Jia Tolentino - The New Yorker


Schweblin writes with such restraint that I never questioned a sentence or a statement. This is the power of the short novel: Stripped down to its essentials, her story all but glows. Which makes sense, after all. It's toxic.
Lily Meyer - NPR.org


A remarkable accomplishment in literary suspense.
New York Journal of Books


An absorbing and inventive tale.... Schweblin is a fine mythmaker, singular in her own fantastical artistry.
Houston Chronicle


Samanta Schweblin’s electric story reads like a Fever Dream.
Vanity Fair


Never have I ever been so afraid to read a book right before bed.
Marie Claire


[A] pulsating debut, Schweblin tells the story of Amanda, a young mother dying in a hospital, who talks to a neighborhood boy, David.... Powered by an unreliable narrator—is Amanda imagining David by her side?—Schweblin guides her reader through a nightmare scenario with amazing skill.
Publishers Weekly


(Starred review.) [A] breath of fresh air.... The hallucinatory flow of the dialog moves the story along quickly, and readers may have to turn back to find a missing puzzle piece. Those who are willing to stay with this book will find the experience like no other and well worth the effort. —Kate Gray, Boston P.L., MA
Library Journal


(Starred review.) A taut, exquisite page-turner vibrating with existential distress and cumulative dread.... In a literary thriller of the highest order, Schweblin teases out the underlying anxieties of being vulnerable and loving vulnerable creatures and of being an inhabitant of a planet with an increasingly uncertain future.
Kirkus Reviews



Discussion Questions
We'll add publisher questions if and when they're available; in the meantime, use our LitLovers talking points to start a discussion for Fever Dream...then take off on your own:

1. What was your experience reading Fever Dream? What has happened—or is happening—in this book? 

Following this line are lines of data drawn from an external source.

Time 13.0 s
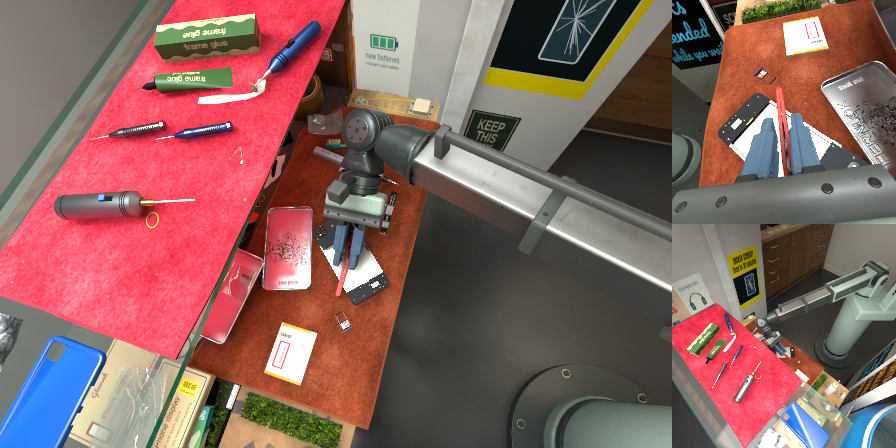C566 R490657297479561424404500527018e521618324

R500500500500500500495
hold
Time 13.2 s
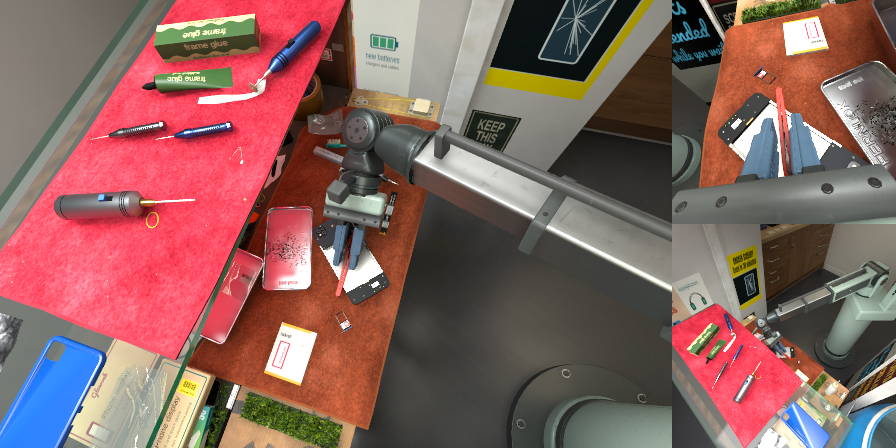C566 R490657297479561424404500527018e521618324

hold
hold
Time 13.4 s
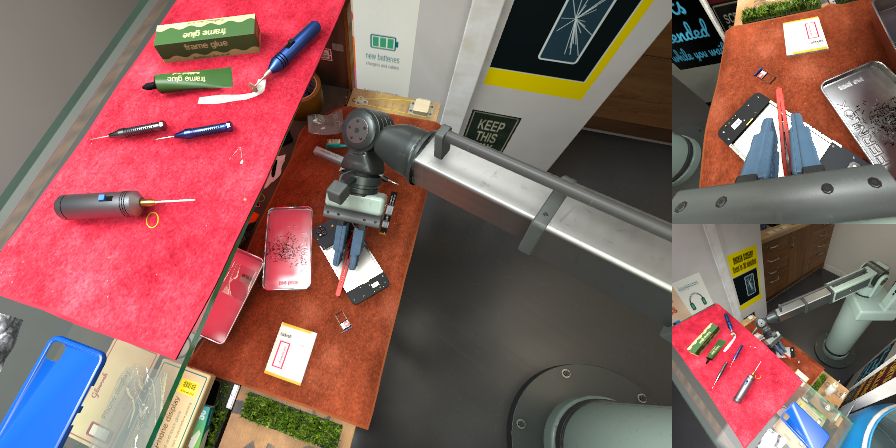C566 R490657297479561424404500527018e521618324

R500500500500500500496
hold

2. At one point, Amanda says to David, "There’s only darkness, and you’re talking into my ear. I don’t even know if this is really happening," Is the conversation really happening?

3. Why is David pushing Amanda to tell him the story? How reliable is she as a storyteller / narrator? Is she at all grounded in reality?

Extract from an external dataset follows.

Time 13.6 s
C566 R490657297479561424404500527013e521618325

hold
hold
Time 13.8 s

4. Why does David continue to mention the worms? What are the worms? What do they signify?

5. What do we learn about the state of Argentine agriculture and its impact on the surrounding citizens?

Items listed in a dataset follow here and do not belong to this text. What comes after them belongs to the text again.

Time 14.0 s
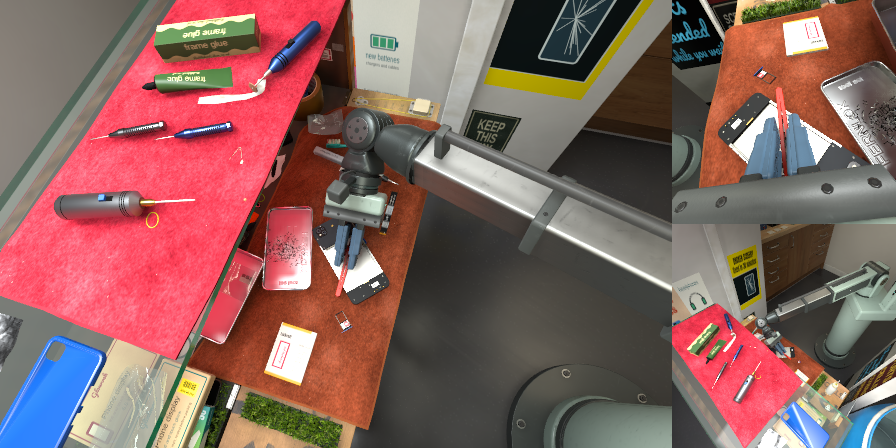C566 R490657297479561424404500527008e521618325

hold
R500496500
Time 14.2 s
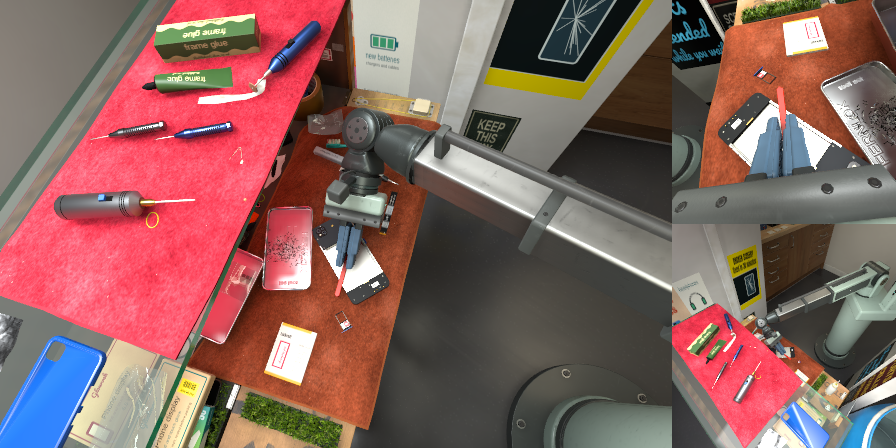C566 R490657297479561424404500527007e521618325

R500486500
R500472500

6. The novel's Spanish (and original) title is "Rescue Distance," a phrase that recurs in the novel. What does it mean? What is a safe rescue distance?

7. Can you unravel the structure of this novel—a story nestled within a story, wrapped in yet another story?

8. It has been suggested that the novel's unstable form, as well as its mood of dread and uncertainty, is a perfect reflection of the Argentinians' insecurities, particularly those who live in the countryside. Discuss the way the novel marries form to subject.

(Questions by LitLovers. Please feel free to use them, online or off, with attribution. Thanks.)